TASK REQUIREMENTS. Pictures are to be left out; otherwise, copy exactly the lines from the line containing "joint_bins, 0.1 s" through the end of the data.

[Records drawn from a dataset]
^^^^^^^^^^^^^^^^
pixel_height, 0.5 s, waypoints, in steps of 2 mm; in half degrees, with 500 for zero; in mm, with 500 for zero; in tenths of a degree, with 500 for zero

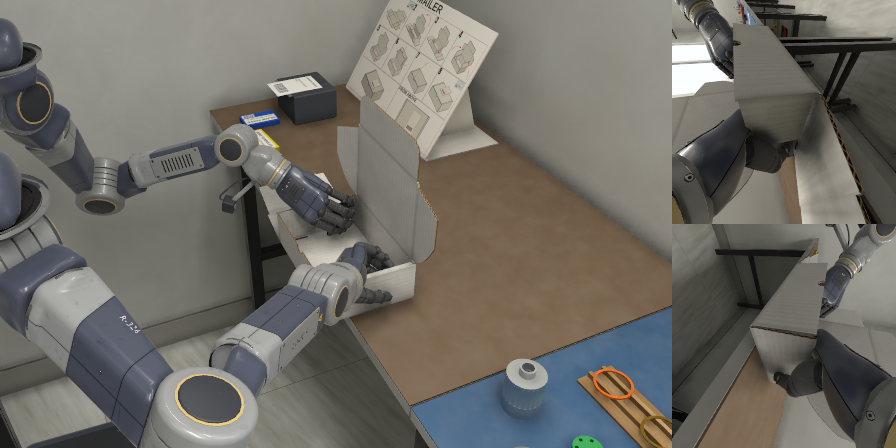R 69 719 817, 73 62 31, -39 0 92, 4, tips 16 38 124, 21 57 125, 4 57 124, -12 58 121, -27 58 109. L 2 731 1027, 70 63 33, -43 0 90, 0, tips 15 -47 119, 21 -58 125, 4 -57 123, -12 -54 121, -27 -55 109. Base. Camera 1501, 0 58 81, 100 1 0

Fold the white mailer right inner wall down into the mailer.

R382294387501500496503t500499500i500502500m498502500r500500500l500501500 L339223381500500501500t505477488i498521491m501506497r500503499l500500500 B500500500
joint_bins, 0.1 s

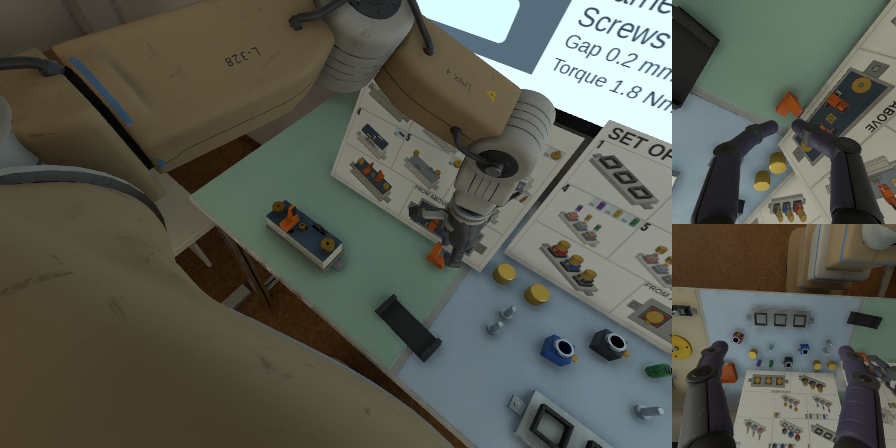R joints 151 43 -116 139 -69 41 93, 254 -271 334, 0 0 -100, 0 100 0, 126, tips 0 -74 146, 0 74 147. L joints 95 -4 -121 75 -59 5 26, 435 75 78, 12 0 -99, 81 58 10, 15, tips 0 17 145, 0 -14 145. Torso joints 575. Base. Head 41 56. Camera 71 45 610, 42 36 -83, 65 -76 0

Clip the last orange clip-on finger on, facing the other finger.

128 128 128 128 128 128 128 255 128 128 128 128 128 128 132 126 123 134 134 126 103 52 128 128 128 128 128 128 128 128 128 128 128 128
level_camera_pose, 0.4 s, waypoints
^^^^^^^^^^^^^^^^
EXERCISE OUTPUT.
joint_bins, 0.1 s

R joints 151 43 -116 139 -69 41 93, 254 -271 334, 0 0 -100, 0 100 0, 126, tips 0 -74 146, 0 74 147. L joints 95 -4 -121 75 -59 5 26, 435 75 78, 12 0 -99, 81 58 10, 15, tips 0 17 145, 0 -14 145. Torso joints 575. Base. Head 41 56. Camera 71 45 610, 42 36 -83, 65 -76 0

Clip the last orange clip-on finger on, facing the other finger.

128 128 128 128 128 128 128 255 128 128 128 128 128 128 132 126 123 134 134 126 103 52 128 128 128 128 128 128 128 128 128 128 128 128
level_camera_pose, 0.4 s, waypoints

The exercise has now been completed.